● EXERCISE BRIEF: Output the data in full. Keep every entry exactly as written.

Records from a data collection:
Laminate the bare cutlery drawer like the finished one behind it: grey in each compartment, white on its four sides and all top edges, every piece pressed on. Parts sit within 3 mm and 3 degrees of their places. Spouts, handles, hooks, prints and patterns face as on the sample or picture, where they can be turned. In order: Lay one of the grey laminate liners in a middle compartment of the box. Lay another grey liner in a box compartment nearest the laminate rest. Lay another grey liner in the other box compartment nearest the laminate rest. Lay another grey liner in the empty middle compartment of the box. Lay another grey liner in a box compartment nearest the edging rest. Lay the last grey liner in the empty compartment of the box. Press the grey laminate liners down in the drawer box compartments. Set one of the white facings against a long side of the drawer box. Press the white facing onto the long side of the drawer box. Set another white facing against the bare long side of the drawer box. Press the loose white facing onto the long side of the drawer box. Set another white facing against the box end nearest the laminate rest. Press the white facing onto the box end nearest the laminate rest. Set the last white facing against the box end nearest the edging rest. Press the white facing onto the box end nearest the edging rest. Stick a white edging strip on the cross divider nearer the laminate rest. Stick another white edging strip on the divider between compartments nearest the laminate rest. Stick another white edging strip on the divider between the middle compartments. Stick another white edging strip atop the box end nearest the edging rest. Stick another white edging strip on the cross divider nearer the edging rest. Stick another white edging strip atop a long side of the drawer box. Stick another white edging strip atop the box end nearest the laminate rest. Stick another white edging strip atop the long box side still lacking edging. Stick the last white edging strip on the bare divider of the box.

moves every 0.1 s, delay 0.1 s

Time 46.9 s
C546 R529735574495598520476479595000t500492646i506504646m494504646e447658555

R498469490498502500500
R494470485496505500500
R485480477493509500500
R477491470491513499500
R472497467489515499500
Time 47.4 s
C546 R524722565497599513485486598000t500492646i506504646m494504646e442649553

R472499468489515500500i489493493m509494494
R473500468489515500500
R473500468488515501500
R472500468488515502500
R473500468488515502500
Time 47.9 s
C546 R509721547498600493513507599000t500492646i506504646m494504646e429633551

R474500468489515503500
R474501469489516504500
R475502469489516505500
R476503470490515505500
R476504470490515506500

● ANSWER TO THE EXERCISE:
Laminate the bare cutlery drawer like the finished one behind it: grey in each compartment, white on its four sides and all top edges, every piece pressed on. Parts sit within 3 mm and 3 degrees of their places. Spouts, handles, hooks, prints and patterns face as on the sample or picture, where they can be turned. In order: Lay one of the grey laminate liners in a middle compartment of the box. Lay another grey liner in a box compartment nearest the laminate rest. Lay another grey liner in the other box compartment nearest the laminate rest. Lay another grey liner in the empty middle compartment of the box. Lay another grey liner in a box compartment nearest the edging rest. Lay the last grey liner in the empty compartment of the box. Press the grey laminate liners down in the drawer box compartments. Set one of the white facings against a long side of the drawer box. Press the white facing onto the long side of the drawer box. Set another white facing against the bare long side of the drawer box. Press the loose white facing onto the long side of the drawer box. Set another white facing against the box end nearest the laminate rest. Press the white facing onto the box end nearest the laminate rest. Set the last white facing against the box end nearest the edging rest. Press the white facing onto the box end nearest the edging rest. Stick a white edging strip on the cross divider nearer the laminate rest. Stick another white edging strip on the divider between compartments nearest the laminate rest. Stick another white edging strip on the divider between the middle compartments. Stick another white edging strip atop the box end nearest the edging rest. Stick another white edging strip on the cross divider nearer the edging rest. Stick another white edging strip atop a long side of the drawer box. Stick another white edging strip atop the box end nearest the laminate rest. Stick another white edging strip atop the long box side still lacking edging. Stick the last white edging strip on the bare divider of the box.

moves every 0.1 s, delay 0.1 s

Time 46.9 s
C546 R529735574495598520476479595000t500492646i506504646m494504646e447658555

R498469490498502500500
R494470485496505500500
R485480477493509500500
R477491470491513499500
R472497467489515499500
Time 47.4 s
C546 R524722565497599513485486598000t500492646i506504646m494504646e442649553

R472499468489515500500i489493493m509494494
R473500468489515500500
R473500468488515501500
R472500468488515502500
R473500468488515502500
Time 47.9 s
C546 R509721547498600493513507599000t500492646i506504646m494504646e429633551

R474500468489515503500
R474501469489516504500
R475502469489516505500
R476503470490515505500
R476504470490515506500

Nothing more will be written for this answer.